Dalam paparannya, Kabapas Tarakan Rita Ribawati menjelaskan, “Penerapan Restorative Justice telah berjalan di seluuh Bapas di Indonesia, khususnya melalui mekanisme Restorative Justice dalam UU Sistem Peradilan Pidana Anak (SPPA).”
Ia menegaskan bahwa penerapan keadilan restoratif bagi pelaku dewasa nantinya akan menjadi paradigma baru yang berfokus pada pemulihan kerugian korban sebagaimana akan diterapkan dalam Undang-Undang Nomor 1 Tahun 2023. “Restoratif Justice tidak hanya mengedepankan proses hukum, tetapi juga pemulihan bagi korban dan penyelesaian yang adil bagi seluruh pihak,” tambah Kabapas Rita.

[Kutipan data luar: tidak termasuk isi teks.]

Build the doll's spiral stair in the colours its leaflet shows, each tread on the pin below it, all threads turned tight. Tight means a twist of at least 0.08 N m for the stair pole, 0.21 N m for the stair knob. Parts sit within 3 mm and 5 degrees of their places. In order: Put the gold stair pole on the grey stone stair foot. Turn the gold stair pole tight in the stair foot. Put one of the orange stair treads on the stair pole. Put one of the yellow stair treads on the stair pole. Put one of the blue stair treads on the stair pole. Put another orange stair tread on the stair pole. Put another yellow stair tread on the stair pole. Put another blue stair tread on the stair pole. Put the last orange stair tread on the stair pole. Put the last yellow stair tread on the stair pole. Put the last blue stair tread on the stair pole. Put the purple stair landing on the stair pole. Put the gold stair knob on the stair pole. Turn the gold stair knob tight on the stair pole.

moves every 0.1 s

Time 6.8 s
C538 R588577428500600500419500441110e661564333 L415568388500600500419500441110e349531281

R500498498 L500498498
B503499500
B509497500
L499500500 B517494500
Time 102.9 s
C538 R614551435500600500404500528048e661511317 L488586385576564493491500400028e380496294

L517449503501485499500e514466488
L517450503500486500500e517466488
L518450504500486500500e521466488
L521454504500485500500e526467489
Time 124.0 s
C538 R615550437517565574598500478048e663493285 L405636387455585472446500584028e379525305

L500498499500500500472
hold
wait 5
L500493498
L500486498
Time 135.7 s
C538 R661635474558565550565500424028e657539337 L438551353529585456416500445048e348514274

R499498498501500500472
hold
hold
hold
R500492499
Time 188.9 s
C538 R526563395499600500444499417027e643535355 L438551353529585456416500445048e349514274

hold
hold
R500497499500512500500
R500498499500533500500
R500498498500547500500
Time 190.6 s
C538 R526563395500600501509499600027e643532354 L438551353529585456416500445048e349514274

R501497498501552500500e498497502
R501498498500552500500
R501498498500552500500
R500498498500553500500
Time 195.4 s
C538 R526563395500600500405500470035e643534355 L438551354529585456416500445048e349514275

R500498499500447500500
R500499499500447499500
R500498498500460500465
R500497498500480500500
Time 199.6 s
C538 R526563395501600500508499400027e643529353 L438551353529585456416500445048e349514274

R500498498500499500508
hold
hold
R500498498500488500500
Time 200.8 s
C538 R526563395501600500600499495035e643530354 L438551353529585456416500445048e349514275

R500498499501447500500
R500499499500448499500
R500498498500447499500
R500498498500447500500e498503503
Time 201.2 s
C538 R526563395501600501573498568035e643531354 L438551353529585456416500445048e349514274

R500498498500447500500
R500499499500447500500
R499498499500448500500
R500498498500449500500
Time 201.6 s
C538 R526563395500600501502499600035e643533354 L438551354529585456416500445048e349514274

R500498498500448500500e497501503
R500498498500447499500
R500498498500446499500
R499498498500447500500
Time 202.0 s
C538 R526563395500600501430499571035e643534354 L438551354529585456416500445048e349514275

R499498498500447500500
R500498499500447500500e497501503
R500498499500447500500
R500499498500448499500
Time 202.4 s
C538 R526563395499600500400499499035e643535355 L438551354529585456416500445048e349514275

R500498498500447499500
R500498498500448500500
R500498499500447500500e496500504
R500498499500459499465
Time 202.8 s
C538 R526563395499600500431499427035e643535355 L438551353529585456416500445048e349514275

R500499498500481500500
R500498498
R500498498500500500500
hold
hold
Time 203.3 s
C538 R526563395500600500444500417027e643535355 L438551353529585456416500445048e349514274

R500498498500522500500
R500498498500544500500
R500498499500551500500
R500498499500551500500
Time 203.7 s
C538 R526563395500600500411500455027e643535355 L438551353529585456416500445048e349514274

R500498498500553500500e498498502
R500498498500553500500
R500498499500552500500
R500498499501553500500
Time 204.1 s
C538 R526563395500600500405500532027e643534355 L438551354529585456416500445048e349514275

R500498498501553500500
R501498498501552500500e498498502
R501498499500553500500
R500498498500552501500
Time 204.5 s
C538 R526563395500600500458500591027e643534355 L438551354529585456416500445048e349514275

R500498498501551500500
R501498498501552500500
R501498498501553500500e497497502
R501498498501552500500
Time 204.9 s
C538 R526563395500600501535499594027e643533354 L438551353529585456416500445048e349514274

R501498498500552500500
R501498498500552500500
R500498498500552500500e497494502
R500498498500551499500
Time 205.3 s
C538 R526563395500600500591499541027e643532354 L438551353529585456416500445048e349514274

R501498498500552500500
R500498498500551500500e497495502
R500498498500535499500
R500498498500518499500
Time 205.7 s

Pada kesempatan yang sama, salah satu peserta magang, Rahmani, turut sharing knowledge terkait tahapan penangan perkara hingga memasuki proses peradilan, sesuai Kitab Undang-Undang Hukum Acara Pidana (KUHAP). “Tahapan dimulai dari pelaporan, penyelidikan, penyidikan, penuntutan, hingga pemeriksaan di pengadilan,” jelas Rahmani. Peserta juga mendapatkan penjelasan mengenai kewenangan hakim dalam mengupayakan kesepakatan baru berdasarkan prinsip keadilan Restoratif.